To demonstrate this point, the consistency over the long run again emerging toward the middle of 2021, we can dice up these data series any number of ways and it still works out in this fashion. I’ll compare them to October 2008, the very month when the labor market changed, so that you can more easily see the long run fit of employment dynamics unable to fit enough workers into the mix.


The Civilian Non-institutional Population, this being the total of all potential workers, has increased by 26.6 million between October 2008 and May 2021. As the results of the Census Bureau’s latest decennial census (2020) had shown, this period includes the lowest rate of population expansion since – imagine this – the 1930’s. So, the labor market hasn’t exactly been flooded by young labor eager to get working (who can’t seem to find gainful employment, and therefore put off if not give up on having families in the first place).

Even as 26.6 million more potential workers arrived, given last year’s deep recession there were in May 2021 only 6.5 million more payrolls than there had been in October 2008. Where does that leave the other twenty-some million? Enjoying themselves on a beach somewhere cursing reopening and the end of $300 worth of unemployment generosities?

Again, not likely for the vast majority. Instead, the labor force total matches up all-too-closely with those others; the civilian labor force is up just 6.1 million in those same 151 months, including the last fourteen That’s twenty million who are pretty well assured there’s just not enough economic growth producing job opportunities for them to even bother looking for work.

And this is where inflation really comes into it. It’s not about consumer prices, per se, it’s what consumer price acceleration – sustained increases beyond a few months – would confirm one way or the other. In 2018, that purported LABOR SHORTAGE!!!! ended up being no such thing, no inflation pressures emerged whatsoever which only proved the macro slack remained too large and unfilled.



Bond yields absolutely got that one right.

Now in June 2021, especially after today’s payrolls numbers, where are bond yields again? Distinctly lower and less buoyant than even Reflation #3. They’re quite consistently describing the same lack of inflation (actually more lack) ahead along with what sure seems to have been a prescient rethinking of the most recent reflation trajectory.

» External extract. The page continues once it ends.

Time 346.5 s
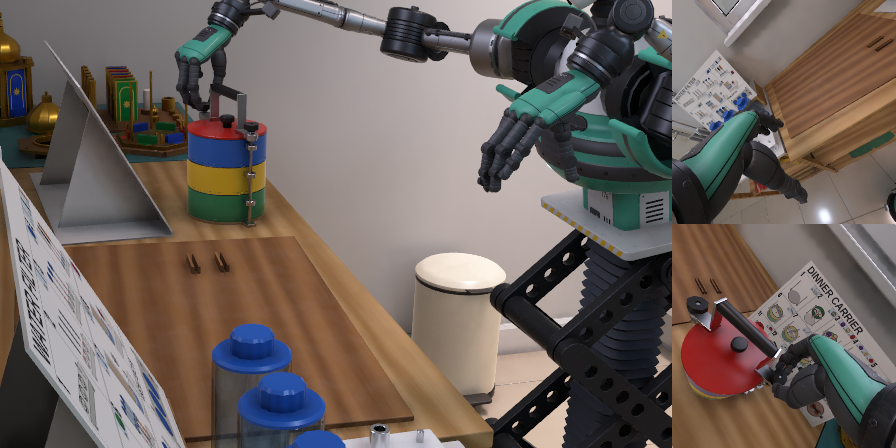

Both those things are pricing growing, not shrinking, potential for a(nother) failing recovery.

Which puts them on the same side of the labor force itself.

Like 2018, this latest LABOR SHORTAGE!!!! stuff is the same wishful thinking, a way to try to preserve the idea of a paradigm change into inflation after more than a decade of disinflation if not, at times, outright deflation; doing so because the evidence keeps lining up in the wrong way. A shortage of workers you can’t see against another growing pile of evidence you really can.